Rustem Umerov, the Ukrainian defense minister leading Kyiv's delegation at peace talks with Russia on Friday, is hailed by his colleagues as a skilled and pragmatic negotiator.
The 43-year-old former businessman became defense minister in 2023, a year and a half into Russia's invasion, and has spearheaded some of Kyiv's most sensitive wartime diplomacy with both Russia and the West.
He has also been embroiled in scandals during his tenure, accused of a lack of transparency and the subject of a probe into alleged abuse of power.
Still, Umerov is one of only a handful of Ukrainians with experience brokering deals involving Moscow during the war.
He also has the ear of Andriy Yermak, the powerful head of Ukraine's presidential office.
President Volodymyr Zelensky said that Umerov would lead a slimmed-down Ukrainian team at talks in Istanbul.

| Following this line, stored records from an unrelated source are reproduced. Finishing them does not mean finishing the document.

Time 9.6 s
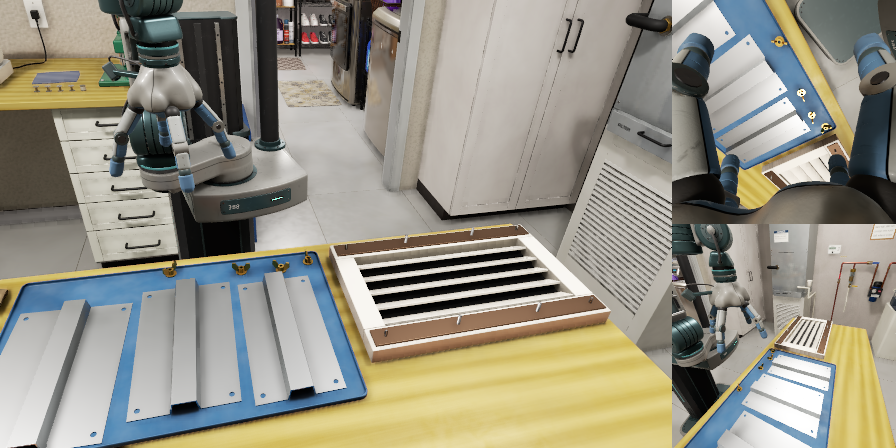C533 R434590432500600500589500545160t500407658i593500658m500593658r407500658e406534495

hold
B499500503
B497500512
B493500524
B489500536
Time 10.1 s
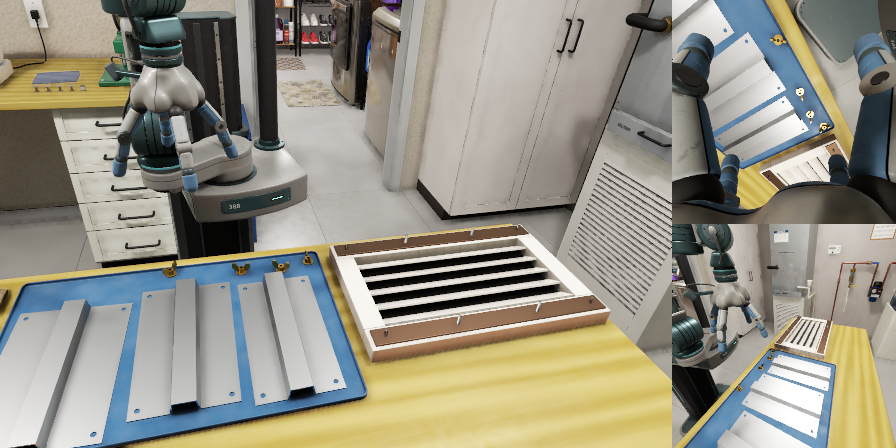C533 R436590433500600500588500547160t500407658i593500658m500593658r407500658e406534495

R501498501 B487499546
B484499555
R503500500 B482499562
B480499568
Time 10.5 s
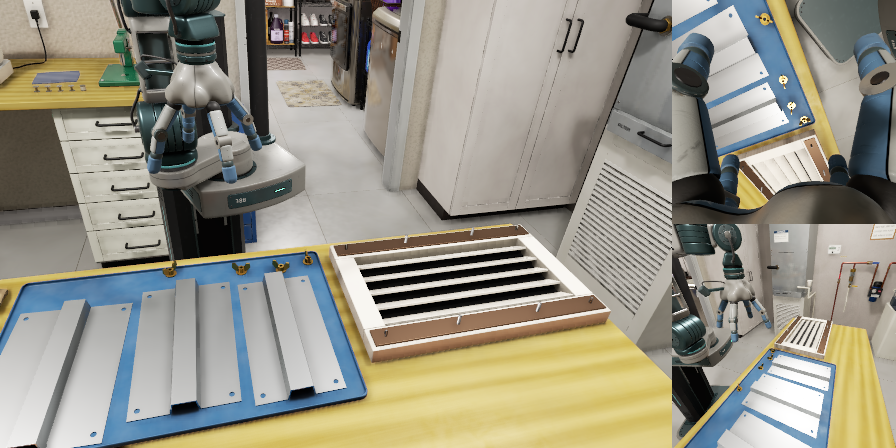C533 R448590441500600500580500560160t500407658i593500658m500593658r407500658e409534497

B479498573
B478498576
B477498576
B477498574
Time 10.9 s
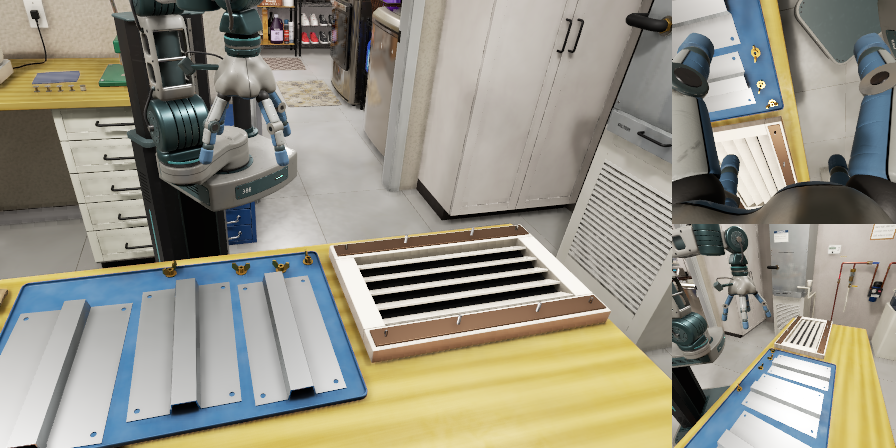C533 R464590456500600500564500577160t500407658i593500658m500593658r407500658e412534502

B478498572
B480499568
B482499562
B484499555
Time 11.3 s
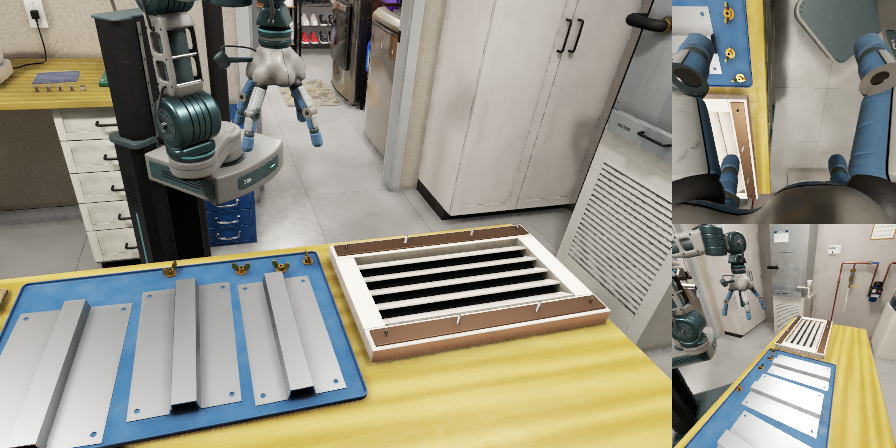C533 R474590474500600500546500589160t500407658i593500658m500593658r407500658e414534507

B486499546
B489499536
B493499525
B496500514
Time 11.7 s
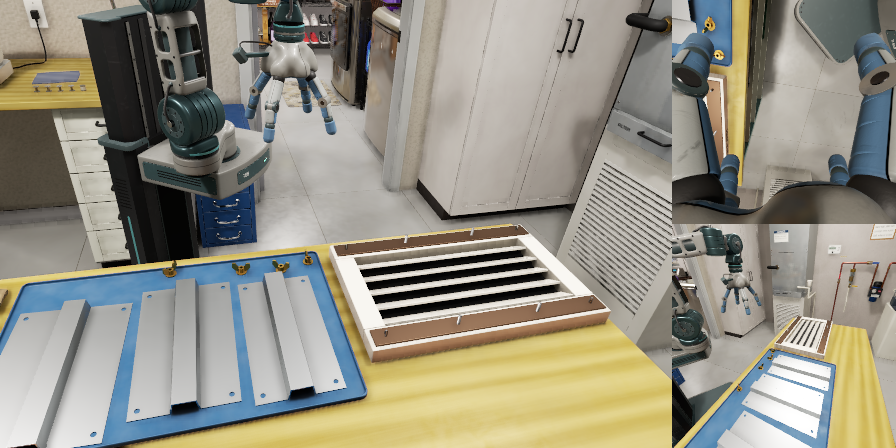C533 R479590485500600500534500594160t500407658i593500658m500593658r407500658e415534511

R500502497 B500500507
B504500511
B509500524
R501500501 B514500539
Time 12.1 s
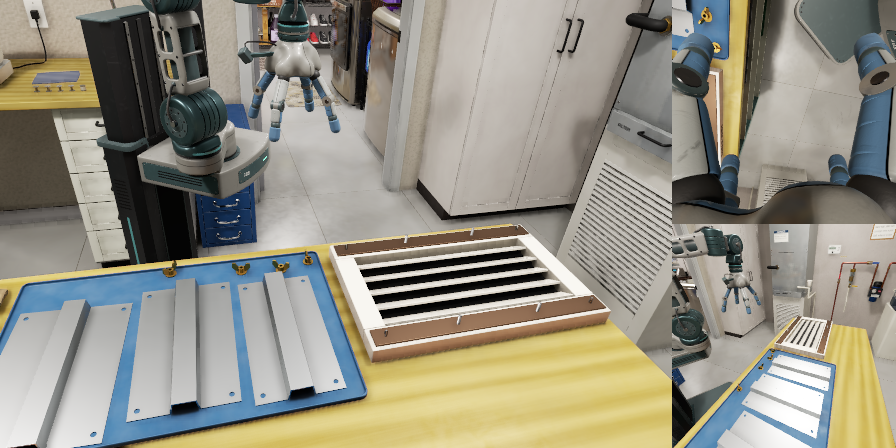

Kyiv has few expectations of a breakthrough, especially after Russian President Vladimir Putin declined to come and dispatched a relatively low-level delegation.
After seeing him in talks with U.S. officials in Saudi Arabia earlier this year, Pavlo Palisa, a respected former army commander and deputy head of Zelensky's office, hailed Umerov's negotiating prowess.
"I am very impressed with his manner of conversing with partners. His perfect English and eastern charm work wonders," Palisa said in an interview published in April.
Umerov has highlighted his unflappability.
"It's impossible to put pressure on me," he said in 2022.
Crimean roots
Umerov is a prominent member of the Crimean Tatars, a Muslim ethnic group from the Russian-annexed Black Sea peninsula that Kyiv says it will never give up hopes of regaining.
His nomination as defense minister in 2023 was called a "beautiful political gesture" by Serhiy Leshchenko, an adviser to Yermak.
It was a sign that "there will be no compromise on Crimea," he told AFP.
Umerov was born in 1982 in Soviet Uzbekistan, where his family had been deported under Josef Stalin.
He moved to Crimea as a child when the Crimean Tatars, who make up some 12-15% of Crimea's population, were allowed to return.
Before being elected an MP in 2019 with a pro-European party, he had a background in business and ran an investment company.
Announcing that he would lead the Ukrainian delegation, Zelensky highlighted Umerov's fluency in English and Turkish as well as Ukrainian and Russian.
Like Russia's top negotiator, Kremlin aide Vladimir Medinsky, Umerov was part of the failed 2022 talks between Russia and Ukraine.
But he has conducted successful indirect diplomacy with the Russians.
He took part in talks to set up the UN and Turkish-brokered Black Sea grain deal, the most substantial agreement involving both sides struck since Russia invaded.
Although Russia abandoned it after a year, the initiative helped Ukraine start exporting millions of tons of grain — shipments it managed to boost after the deal broke down.
Umerov also played a key role in a major 2022 prisoner exchange in which Russia released several top commanders who defended the besieged port city of Mariupol.
'Pragmatist,' scandals
Umerov is "charismatic" and "a good communicator" who is "quickly liked" by people around him, Leshchenko said.
"He knows how to get results with few resources, thanks to his personal contacts," he added.
However, last September, three prominent experts accused him of presiding over a "ministry of chaos" and criticized for a lack of transparency over procurement, including related to Western military support.
Ukraine's anti-corruption watchdog in January announced it was investigating Umerov for alleged abuse of power after he overturned a procurement decision.
He denied the accusations and said he was trying to restore confidentiality to sensitive state orders.
Ukraine's military has been blighted by corruption amid a massive influx of cash to the defense sector during the war.